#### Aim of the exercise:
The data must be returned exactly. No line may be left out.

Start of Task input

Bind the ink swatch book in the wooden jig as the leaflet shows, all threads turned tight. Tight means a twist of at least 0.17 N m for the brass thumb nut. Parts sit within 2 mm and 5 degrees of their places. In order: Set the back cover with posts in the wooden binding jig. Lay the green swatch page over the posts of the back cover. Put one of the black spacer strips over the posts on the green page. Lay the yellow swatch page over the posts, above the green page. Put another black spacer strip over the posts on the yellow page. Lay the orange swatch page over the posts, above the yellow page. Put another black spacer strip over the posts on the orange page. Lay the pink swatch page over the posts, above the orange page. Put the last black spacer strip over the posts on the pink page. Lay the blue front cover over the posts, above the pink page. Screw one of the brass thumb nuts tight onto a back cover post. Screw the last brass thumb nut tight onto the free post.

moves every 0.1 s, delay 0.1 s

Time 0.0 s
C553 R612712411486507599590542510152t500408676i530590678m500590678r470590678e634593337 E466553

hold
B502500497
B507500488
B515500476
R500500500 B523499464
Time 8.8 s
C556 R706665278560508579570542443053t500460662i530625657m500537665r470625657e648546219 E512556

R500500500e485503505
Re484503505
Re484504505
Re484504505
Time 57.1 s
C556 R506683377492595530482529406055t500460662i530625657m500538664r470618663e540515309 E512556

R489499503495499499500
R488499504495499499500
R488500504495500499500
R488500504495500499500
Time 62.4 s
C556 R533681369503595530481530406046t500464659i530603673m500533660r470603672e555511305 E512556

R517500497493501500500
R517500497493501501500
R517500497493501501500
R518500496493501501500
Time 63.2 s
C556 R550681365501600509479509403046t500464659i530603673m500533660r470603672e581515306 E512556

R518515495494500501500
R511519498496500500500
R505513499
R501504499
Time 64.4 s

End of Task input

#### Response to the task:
Bind the ink swatch book in the wooden jig as the leaflet shows, all threads turned tight. Tight means a twist of at least 0.17 N m for the brass thumb nut. Parts sit within 2 mm and 5 degrees of their places. In order: Set the back cover with posts in the wooden binding jig. Lay the green swatch page over the posts of the back cover. Put one of the black spacer strips over the posts on the green page. Lay the yellow swatch page over the posts, above the green page. Put another black spacer strip over the posts on the yellow page. Lay the orange swatch page over the posts, above the yellow page. Put another black spacer strip over the posts on the orange page. Lay the pink swatch page over the posts, above the orange page. Put the last black spacer strip over the posts on the pink page. Lay the blue front cover over the posts, above the pink page. Screw one of the brass thumb nuts tight onto a back cover post. Screw the last brass thumb nut tight onto the free post.

moves every 0.1 s, delay 0.1 s

Time 0.0 s
C553 R612712411486507599590542510152t500408676i530590678m500590678r470590678e634593337 E466553

hold
B502500497
B507500488
B515500476
R500500500 B523499464
Time 8.8 s
C556 R706665278560508579570542443053t500460662i530625657m500537665r470625657e648546219 E512556

R500500500e485503505
Re484503505
Re484504505
Re484504505
Time 57.1 s
C556 R506683377492595530482529406055t500460662i530625657m500538664r470618663e540515309 E512556

R489499503495499499500
R488499504495499499500
R488500504495500499500
R488500504495500499500
Time 62.4 s
C556 R533681369503595530481530406046t500464659i530603673m500533660r470603672e555511305 E512556

R517500497493501500500
R517500497493501501500
R517500497493501501500
R518500496493501501500
Time 63.2 s
C556 R550681365501600509479509403046t500464659i530603673m500533660r470603672e581515306 E512556

R518515495494500501500
R511519498496500500500
R505513499
R501504499
Time 64.4 s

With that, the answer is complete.